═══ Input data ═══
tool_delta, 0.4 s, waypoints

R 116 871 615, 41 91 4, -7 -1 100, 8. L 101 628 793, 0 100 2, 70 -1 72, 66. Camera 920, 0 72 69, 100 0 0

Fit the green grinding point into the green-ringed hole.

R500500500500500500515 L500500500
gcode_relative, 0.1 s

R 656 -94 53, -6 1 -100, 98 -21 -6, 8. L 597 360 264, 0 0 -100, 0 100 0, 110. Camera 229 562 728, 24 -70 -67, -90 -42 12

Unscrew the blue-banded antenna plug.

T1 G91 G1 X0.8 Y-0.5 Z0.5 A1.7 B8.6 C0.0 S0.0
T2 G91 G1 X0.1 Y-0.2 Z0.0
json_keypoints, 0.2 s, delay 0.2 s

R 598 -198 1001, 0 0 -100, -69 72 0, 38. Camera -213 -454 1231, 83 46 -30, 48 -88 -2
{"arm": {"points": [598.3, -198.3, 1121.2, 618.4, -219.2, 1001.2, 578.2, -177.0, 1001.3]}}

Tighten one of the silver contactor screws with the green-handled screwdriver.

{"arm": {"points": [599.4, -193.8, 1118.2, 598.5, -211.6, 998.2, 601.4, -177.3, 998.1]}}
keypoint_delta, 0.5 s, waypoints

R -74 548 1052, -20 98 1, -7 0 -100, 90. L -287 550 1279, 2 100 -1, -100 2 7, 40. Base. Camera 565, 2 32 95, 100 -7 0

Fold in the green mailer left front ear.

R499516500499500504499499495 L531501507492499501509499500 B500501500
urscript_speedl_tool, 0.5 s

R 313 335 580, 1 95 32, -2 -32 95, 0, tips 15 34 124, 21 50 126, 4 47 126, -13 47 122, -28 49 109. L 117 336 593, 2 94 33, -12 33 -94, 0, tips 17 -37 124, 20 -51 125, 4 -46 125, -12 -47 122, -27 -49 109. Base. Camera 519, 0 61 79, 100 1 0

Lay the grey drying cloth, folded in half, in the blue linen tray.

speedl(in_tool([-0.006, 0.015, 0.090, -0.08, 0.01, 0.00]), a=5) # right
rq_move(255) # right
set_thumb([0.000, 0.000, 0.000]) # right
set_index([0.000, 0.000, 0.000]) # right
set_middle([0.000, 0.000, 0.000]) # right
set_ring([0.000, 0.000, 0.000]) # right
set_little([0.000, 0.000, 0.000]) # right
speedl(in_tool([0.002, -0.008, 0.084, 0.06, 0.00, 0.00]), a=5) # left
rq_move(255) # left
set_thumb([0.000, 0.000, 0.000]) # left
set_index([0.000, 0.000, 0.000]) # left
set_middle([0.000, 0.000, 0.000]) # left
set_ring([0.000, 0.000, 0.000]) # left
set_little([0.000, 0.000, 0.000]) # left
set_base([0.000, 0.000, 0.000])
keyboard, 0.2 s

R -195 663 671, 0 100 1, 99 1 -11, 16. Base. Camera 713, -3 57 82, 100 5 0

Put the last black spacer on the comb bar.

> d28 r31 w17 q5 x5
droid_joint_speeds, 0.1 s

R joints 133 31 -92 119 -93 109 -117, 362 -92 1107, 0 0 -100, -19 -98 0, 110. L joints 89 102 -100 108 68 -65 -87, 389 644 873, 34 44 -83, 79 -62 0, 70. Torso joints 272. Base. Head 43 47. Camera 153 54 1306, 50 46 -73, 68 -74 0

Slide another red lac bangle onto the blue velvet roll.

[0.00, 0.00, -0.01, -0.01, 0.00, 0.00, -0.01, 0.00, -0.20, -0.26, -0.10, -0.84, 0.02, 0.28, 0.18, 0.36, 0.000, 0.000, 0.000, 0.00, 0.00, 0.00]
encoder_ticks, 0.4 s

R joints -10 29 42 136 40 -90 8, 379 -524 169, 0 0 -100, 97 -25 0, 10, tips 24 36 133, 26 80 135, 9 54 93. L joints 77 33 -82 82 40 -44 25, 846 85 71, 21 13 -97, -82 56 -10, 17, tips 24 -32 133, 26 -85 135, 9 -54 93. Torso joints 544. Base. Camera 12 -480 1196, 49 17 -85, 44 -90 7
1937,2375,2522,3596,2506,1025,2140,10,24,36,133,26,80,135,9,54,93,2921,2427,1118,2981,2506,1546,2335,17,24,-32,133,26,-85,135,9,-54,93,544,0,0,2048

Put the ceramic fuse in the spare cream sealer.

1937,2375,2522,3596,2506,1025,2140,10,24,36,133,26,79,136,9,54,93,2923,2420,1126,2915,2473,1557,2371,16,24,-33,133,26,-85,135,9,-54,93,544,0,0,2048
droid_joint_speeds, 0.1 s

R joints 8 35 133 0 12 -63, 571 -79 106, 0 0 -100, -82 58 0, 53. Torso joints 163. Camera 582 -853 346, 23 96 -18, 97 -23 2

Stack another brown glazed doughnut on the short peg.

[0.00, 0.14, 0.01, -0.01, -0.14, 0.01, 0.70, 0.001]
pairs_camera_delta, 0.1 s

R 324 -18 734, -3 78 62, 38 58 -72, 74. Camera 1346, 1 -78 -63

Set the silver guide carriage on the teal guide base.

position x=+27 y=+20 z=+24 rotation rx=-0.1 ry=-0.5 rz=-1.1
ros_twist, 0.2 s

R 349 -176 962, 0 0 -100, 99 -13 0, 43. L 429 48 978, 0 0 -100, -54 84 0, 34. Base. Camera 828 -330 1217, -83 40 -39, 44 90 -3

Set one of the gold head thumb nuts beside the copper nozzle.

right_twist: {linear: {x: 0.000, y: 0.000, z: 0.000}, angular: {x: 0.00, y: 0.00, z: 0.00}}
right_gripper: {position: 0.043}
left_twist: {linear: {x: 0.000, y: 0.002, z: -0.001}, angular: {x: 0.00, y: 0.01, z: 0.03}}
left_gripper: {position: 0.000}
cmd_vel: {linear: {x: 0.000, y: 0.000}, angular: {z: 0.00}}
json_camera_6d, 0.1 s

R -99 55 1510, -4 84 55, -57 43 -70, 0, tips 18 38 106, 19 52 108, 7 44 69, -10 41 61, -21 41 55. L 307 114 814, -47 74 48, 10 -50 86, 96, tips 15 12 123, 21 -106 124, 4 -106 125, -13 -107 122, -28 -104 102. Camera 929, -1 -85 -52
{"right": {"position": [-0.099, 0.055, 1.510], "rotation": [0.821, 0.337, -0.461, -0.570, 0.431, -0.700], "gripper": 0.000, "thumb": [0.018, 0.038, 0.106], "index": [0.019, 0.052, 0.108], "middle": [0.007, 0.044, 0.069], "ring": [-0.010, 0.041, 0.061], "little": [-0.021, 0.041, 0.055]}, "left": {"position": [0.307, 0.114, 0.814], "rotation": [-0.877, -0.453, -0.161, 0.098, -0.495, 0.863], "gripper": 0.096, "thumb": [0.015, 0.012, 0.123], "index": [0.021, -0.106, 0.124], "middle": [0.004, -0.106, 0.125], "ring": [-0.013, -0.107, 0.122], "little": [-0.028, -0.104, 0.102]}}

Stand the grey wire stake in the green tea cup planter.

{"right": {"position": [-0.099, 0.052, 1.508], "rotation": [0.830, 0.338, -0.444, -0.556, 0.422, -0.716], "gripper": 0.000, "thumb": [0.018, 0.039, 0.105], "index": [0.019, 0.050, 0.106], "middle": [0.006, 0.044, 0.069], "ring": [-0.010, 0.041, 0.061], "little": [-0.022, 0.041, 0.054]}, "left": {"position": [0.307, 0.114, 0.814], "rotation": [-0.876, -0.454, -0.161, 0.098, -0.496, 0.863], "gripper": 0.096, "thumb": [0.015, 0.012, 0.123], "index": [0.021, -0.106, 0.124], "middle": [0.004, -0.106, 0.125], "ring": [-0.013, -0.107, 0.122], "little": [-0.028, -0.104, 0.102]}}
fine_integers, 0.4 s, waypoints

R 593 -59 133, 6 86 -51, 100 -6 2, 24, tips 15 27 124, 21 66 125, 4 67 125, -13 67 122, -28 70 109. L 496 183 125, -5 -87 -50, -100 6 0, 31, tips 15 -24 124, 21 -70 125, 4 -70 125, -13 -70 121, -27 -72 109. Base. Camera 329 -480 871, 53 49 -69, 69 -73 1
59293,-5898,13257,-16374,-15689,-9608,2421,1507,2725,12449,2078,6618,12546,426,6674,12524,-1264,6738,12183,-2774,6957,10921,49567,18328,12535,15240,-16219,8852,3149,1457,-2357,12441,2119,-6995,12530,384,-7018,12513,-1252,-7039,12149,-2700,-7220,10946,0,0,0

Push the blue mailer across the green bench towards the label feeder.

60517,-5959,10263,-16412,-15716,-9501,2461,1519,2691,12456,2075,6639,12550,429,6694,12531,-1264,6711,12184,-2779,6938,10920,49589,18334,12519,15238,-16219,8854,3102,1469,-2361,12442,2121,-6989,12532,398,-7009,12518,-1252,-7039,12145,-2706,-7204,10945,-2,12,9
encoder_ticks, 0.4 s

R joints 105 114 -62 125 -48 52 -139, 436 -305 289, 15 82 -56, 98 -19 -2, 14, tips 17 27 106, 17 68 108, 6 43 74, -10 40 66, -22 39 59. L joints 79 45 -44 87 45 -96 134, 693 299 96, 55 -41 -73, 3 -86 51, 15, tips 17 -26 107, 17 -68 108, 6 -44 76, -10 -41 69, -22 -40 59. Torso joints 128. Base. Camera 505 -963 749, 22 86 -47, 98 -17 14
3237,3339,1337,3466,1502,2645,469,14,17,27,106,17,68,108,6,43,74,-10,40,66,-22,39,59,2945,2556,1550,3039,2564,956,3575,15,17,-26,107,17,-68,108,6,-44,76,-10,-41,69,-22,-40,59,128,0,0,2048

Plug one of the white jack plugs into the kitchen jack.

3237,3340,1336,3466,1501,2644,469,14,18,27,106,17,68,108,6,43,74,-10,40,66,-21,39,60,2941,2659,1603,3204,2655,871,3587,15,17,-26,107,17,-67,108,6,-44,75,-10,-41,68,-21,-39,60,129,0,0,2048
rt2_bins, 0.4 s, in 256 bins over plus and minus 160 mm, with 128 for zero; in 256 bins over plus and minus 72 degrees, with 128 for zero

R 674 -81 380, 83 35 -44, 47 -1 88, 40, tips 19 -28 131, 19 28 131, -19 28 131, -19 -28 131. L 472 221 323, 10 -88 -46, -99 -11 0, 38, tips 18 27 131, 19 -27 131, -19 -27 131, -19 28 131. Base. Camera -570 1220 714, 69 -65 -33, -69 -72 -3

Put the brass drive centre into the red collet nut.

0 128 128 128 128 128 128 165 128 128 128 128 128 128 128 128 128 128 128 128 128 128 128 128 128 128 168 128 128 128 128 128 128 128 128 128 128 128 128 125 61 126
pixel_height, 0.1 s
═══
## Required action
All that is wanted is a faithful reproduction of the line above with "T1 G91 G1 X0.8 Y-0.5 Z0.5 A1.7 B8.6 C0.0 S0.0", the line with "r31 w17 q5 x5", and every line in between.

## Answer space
T1 G91 G1 X0.8 Y-0.5 Z0.5 A1.7 B8.6 C0.0 S0.0
T2 G91 G1 X0.1 Y-0.2 Z0.0
json_keypoints, 0.2 s, delay 0.2 s

R 598 -198 1001, 0 0 -100, -69 72 0, 38. Camera -213 -454 1231, 83 46 -30, 48 -88 -2
{"arm": {"points": [598.3, -198.3, 1121.2, 618.4, -219.2, 1001.2, 578.2, -177.0, 1001.3]}}

Tighten one of the silver contactor screws with the green-handled screwdriver.

{"arm": {"points": [599.4, -193.8, 1118.2, 598.5, -211.6, 998.2, 601.4, -177.3, 998.1]}}
keypoint_delta, 0.5 s, waypoints

R -74 548 1052, -20 98 1, -7 0 -100, 90. L -287 550 1279, 2 100 -1, -100 2 7, 40. Base. Camera 565, 2 32 95, 100 -7 0

Fold in the green mailer left front ear.

R499516500499500504499499495 L531501507492499501509499500 B500501500
urscript_speedl_tool, 0.5 s

R 313 335 580, 1 95 32, -2 -32 95, 0, tips 15 34 124, 21 50 126, 4 47 126, -13 47 122, -28 49 109. L 117 336 593, 2 94 33, -12 33 -94, 0, tips 17 -37 124, 20 -51 125, 4 -46 125, -12 -47 122, -27 -49 109. Base. Camera 519, 0 61 79, 100 1 0

Lay the grey drying cloth, folded in half, in the blue linen tray.

speedl(in_tool([-0.006, 0.015, 0.090, -0.08, 0.01, 0.00]), a=5) # right
rq_move(255) # right
set_thumb([0.000, 0.000, 0.000]) # right
set_index([0.000, 0.000, 0.000]) # right
set_middle([0.000, 0.000, 0.000]) # right
set_ring([0.000, 0.000, 0.000]) # right
set_little([0.000, 0.000, 0.000]) # right
speedl(in_tool([0.002, -0.008, 0.084, 0.06, 0.00, 0.00]), a=5) # left
rq_move(255) # left
set_thumb([0.000, 0.000, 0.000]) # left
set_index([0.000, 0.000, 0.000]) # left
set_middle([0.000, 0.000, 0.000]) # left
set_ring([0.000, 0.000, 0.000]) # left
set_little([0.000, 0.000, 0.000]) # left
set_base([0.000, 0.000, 0.000])
keyboard, 0.2 s

R -195 663 671, 0 100 1, 99 1 -11, 16. Base. Camera 713, -3 57 82, 100 5 0

Put the last black spacer on the comb bar.

> d28 r31 w17 q5 x5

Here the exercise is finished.